Coluna semanal do jornalista, doutor em Comunicação Social e professor Oswaldo Coimbra
A inclemência de Roberto Carlos em relação ao escritor Paulo César de Araújo se tornou um escândalo internacional. Chegou até àqueles países dos continentes americanos e europeus nos quais o cantor se tornou conhecido, ao longo de sua duradoura carreira. O caso é muito conhecido: Araújo durante 14 anos pesquisou a vida e a trajetória artística do artista. Depois escreveu “Roberto Carlos em detalhes” considerado um trabalho sério, produzido com o talento dos bons escritores, através do qual seu autor expressou de modo intenso e profundo indisfarçável admiração pelo cantor. Roberto, no entanto, não aceitou a obra. E montou uma grande, e cara, equipe de advogados para impedir a venda dela. A alegação de Roberto: Araújo quis se apropriar da história dele. Alegação obviamente despropositada. Pois poucas pessoas públicas de nosso país tem, como Roberto, uma história tão minuciosamente acompanhada, passo a passo, há mais de meio século, nos espaços de inúmeros órgãos de comunicação de massa.
No desenrolar deste caso a cena mais dramática ocorreu num prédio do Tribunal de Justiça de São Paulo, no bairro da Barra Funda. Numa audiência de conciliação, a equipe de advogados de Roberto forçou e conseguiu que a Editora Planeta, responsável pela publicação do livro de Araújo, aceitasse a proibição de voltar aquela obra. E mais: a editora foi obrigada a entregar para Roberto os 10.000 exemplares dela que ainda tinha estocado. Os já distribuídos teriam de ser recomprados pela editora e igualmente entregues ao cantor. Quando aquele acordo esdrúxulo foi assinado, o escritor despencou da frágil situação de equilíbrio psicológico em que tentava se manter, desde o início daquele caso. Diante de Roberto, dos advogados e do juiz, ele chorou convulsivamente.

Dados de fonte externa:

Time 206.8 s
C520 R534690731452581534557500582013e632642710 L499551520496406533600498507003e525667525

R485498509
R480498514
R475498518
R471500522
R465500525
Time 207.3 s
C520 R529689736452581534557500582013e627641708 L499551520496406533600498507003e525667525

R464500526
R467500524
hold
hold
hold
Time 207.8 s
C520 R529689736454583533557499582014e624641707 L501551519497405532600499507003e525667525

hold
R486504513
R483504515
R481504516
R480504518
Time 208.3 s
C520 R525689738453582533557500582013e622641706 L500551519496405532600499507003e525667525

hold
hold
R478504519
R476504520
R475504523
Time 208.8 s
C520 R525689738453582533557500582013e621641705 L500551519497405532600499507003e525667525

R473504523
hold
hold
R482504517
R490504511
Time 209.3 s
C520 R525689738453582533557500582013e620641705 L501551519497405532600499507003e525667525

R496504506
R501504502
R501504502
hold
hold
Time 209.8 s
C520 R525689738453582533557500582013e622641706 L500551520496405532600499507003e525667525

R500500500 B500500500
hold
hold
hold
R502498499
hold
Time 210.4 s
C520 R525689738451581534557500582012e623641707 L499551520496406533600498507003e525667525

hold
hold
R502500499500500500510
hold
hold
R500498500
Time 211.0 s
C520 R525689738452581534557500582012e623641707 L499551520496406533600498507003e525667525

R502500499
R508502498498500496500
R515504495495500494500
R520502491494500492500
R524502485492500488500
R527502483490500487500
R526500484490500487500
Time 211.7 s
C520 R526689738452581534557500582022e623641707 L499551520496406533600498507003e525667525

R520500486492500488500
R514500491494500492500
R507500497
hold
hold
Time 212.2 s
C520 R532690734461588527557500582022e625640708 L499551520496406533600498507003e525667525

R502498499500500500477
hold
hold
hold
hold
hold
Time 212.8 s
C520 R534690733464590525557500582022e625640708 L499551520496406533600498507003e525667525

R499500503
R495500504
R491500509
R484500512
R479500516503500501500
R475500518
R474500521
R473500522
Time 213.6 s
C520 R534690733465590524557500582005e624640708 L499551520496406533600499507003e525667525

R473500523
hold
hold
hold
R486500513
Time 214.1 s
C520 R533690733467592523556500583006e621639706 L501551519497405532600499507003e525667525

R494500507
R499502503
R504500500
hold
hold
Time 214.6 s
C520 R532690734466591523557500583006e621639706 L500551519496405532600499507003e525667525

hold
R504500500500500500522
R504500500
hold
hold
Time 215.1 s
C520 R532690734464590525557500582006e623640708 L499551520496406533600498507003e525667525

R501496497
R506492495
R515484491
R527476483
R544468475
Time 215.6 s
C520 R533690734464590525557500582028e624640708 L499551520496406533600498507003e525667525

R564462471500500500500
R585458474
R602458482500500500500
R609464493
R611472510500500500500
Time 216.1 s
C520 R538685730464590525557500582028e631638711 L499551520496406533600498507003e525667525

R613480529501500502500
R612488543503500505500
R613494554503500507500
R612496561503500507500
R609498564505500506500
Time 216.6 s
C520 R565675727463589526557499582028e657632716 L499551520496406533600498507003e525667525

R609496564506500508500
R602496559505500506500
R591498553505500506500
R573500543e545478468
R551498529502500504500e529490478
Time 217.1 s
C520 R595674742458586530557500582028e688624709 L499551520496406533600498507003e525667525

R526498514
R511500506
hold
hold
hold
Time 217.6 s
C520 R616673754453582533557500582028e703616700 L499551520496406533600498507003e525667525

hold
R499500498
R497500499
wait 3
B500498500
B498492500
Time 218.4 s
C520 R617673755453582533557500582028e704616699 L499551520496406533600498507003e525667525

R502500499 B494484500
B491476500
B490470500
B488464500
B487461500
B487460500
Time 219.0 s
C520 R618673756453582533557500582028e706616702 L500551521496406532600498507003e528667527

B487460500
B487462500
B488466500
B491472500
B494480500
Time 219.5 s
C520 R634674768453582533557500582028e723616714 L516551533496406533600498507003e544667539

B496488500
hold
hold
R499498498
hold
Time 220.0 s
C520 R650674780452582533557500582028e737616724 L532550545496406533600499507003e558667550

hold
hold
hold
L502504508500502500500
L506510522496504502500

Tornara-se evidente para Araújo o contraste entre Roberto Carlos estudado por ele – o cantor de timbre moderno e repertório irregular, para muitos, o melhor retrato da alma brasileira – e o homem real colocado ali na frente dele desnudo, naquele Tribunal de Justiça, na sua obsessão em perseguir aquela pesquisa.
Desde aquele dia, o tempo transcorrido tornou claro o seguinte: nem Araújo, nem Roberto mudaram, desde então. Araújo escreveu outro livro, desta vez dedicado exclusivamente à reconstituição do que aconteceu com aquela sua pesquisa, intitulado “O réu e o rei”. Nele, mais uma vez, ele revelou seu valor como pesquisador e como escritor. Todos os episódios que revelaram a firme intolerância de Roberto foram incluídos neste novo livro. Mas, surpreendentemente, Araújo continuou tratando Roberto como seu maior ídolo. Por seu lado, Roberto teve de suportar todo tipo de pressão para a obra de Araújo fosse liberada por ele. Desde seus amigos mais próximos até a imprensa, do Brasil e de outros países cobraram esta atitude dele. E nada o moveu até aqui.
O que isto significa? Araújo – é óbvio – precisa continuar cultivando o sentimento de admiração por Roberto que o levou a uma dolorosíssima frustração. Mas, que, ao mesmo tempo, o estimulou a escrever os dois livros com os quais se firmou definitivamente no ambiente intelectual do Brasil, como escritor respeitável. De outro lado – é óbvio também -, o conhecido comportamento obsessivo-compulsivo de Roberto Carlos, manifestado por inúmeras implicâncias dele com cores, números, palavras, é despertado quando sua biografia está em discussão.
Dois seres humanos, num conflito insuperável. Ambos, como os demais, marcados por seus sinais característicos. De fragilidade e grandeza.